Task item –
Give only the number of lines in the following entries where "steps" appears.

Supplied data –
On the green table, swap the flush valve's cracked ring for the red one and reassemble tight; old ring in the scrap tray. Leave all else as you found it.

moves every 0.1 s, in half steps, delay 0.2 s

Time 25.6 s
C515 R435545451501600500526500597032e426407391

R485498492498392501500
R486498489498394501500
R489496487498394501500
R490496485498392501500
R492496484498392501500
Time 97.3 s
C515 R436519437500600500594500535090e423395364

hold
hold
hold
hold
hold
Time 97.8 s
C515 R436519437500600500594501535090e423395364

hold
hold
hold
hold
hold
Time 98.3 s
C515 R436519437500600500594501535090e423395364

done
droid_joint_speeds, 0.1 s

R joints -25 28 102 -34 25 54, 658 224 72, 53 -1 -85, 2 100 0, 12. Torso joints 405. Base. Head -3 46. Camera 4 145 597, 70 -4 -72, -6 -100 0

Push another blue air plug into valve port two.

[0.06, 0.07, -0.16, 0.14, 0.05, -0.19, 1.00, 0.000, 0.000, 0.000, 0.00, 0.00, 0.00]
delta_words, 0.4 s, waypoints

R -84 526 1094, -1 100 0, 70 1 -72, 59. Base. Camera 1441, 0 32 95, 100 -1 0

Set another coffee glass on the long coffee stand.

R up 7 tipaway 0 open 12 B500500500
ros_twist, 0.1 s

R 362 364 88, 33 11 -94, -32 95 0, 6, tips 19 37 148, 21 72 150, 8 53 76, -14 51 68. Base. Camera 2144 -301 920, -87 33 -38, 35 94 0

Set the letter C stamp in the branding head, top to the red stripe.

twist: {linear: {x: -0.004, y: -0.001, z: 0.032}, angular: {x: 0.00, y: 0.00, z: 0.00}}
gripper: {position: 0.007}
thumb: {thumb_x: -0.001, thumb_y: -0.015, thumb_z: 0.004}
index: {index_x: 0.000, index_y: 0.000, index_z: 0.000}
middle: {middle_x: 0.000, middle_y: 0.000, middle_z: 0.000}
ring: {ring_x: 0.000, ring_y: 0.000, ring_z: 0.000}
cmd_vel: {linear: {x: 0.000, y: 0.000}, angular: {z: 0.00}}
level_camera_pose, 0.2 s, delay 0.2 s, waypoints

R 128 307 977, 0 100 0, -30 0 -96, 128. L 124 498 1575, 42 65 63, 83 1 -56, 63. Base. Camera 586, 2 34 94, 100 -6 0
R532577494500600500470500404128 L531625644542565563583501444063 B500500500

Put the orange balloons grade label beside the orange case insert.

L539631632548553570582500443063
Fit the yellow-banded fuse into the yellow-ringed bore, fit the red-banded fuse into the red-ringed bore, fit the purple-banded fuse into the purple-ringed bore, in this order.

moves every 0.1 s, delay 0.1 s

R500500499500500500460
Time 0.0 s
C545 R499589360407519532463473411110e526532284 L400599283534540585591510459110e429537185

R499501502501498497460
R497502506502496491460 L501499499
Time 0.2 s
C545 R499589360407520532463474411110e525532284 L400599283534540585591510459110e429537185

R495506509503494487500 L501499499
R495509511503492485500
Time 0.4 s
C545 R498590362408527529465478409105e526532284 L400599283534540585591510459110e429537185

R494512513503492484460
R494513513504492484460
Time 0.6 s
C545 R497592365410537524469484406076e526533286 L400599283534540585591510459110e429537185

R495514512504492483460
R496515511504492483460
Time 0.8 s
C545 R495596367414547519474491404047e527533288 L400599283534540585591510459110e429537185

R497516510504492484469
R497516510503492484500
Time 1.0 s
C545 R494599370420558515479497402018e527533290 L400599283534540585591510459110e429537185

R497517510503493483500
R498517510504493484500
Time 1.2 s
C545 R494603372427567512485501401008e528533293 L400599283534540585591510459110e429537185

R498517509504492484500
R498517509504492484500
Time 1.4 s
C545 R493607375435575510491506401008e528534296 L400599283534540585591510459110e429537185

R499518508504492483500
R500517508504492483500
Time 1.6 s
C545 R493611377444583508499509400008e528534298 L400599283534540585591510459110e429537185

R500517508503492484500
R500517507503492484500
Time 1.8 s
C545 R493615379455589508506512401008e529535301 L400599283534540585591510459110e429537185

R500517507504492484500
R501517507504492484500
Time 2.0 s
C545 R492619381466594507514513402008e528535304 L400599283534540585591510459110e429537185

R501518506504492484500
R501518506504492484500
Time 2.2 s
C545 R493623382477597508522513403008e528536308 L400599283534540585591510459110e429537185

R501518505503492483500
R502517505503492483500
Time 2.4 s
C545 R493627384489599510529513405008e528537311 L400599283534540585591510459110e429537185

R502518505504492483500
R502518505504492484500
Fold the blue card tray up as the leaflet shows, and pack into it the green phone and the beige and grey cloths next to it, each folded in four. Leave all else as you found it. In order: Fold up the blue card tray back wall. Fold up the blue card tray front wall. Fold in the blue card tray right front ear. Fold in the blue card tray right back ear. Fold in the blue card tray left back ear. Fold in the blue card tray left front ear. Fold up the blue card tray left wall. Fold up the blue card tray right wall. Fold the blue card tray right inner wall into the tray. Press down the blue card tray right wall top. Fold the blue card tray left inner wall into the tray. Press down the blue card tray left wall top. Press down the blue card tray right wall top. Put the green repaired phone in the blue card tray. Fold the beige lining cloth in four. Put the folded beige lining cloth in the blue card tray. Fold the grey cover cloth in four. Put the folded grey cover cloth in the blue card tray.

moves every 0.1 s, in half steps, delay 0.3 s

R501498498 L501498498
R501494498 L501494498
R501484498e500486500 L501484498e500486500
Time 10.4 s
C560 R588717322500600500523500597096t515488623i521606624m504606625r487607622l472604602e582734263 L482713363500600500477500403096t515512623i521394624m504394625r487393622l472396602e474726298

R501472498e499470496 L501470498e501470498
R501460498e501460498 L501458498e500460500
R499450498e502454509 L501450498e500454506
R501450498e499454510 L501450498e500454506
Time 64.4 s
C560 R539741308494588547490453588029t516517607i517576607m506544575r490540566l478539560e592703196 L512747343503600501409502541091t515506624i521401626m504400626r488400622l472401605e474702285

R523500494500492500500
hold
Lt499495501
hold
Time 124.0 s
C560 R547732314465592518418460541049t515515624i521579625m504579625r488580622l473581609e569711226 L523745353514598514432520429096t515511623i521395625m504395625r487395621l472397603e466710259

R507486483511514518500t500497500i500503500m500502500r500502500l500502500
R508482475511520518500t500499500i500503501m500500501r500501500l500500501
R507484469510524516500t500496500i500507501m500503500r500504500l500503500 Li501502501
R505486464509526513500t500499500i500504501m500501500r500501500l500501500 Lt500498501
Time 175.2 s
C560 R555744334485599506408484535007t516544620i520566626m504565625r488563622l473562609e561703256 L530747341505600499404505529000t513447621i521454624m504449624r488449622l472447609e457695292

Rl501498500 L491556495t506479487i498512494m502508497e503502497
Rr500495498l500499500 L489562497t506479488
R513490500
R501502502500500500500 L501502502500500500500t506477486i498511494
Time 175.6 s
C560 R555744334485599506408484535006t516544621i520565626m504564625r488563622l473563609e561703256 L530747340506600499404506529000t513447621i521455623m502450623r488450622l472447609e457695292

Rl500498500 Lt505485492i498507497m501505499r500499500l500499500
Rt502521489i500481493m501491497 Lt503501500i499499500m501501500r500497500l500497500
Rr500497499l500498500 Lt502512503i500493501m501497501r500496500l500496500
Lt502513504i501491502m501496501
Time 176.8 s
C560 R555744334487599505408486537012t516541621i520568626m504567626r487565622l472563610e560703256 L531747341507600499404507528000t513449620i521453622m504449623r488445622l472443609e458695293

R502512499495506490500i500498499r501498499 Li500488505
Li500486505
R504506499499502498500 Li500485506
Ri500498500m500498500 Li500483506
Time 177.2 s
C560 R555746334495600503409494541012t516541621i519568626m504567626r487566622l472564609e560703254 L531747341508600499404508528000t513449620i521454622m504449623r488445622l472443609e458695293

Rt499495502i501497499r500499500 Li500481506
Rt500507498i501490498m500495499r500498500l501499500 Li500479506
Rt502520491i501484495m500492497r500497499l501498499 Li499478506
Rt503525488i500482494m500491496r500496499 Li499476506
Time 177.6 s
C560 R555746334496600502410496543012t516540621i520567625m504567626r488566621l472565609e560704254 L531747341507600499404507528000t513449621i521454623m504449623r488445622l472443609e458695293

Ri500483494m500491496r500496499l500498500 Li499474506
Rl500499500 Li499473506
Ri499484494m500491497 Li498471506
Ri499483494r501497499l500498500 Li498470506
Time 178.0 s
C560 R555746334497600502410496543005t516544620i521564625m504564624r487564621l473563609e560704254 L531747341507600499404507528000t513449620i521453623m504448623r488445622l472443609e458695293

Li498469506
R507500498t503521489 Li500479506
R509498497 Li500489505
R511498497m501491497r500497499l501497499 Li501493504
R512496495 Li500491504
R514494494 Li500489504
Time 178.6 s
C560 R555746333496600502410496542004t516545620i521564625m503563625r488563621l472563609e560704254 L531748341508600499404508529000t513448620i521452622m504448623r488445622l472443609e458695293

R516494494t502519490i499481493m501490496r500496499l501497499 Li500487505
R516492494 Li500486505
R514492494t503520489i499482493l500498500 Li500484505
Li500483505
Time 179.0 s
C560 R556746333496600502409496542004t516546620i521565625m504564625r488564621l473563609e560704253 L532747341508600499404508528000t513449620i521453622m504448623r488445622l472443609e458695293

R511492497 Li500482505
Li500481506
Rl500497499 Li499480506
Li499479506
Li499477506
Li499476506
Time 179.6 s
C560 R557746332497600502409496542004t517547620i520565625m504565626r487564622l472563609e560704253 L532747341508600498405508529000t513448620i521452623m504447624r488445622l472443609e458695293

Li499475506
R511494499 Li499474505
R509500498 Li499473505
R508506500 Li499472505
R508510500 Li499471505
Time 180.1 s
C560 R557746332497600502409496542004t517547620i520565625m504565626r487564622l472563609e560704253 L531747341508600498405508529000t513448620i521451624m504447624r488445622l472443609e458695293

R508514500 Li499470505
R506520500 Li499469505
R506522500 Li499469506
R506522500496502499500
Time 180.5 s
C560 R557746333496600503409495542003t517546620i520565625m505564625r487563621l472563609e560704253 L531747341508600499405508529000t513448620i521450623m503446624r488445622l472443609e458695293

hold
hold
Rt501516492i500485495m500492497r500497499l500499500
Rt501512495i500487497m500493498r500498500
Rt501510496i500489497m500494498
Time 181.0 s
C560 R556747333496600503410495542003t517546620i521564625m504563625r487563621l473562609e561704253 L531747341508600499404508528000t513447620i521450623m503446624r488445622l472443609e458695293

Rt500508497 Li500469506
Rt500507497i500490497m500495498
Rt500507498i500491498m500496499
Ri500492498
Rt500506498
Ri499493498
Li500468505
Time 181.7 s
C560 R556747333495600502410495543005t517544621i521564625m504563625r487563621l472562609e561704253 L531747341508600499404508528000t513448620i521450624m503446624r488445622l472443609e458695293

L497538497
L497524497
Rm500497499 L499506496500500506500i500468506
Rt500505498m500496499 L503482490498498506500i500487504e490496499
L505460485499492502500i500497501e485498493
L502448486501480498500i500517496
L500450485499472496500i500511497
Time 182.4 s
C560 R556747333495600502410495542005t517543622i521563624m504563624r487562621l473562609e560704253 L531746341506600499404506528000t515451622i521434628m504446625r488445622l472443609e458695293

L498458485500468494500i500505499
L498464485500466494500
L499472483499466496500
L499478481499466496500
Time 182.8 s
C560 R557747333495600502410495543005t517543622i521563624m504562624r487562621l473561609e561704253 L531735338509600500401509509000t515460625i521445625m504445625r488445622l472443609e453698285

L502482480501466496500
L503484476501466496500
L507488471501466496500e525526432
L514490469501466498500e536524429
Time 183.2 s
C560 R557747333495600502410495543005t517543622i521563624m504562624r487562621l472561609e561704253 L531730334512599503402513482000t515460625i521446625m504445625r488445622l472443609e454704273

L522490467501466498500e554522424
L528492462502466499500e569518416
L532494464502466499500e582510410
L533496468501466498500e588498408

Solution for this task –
2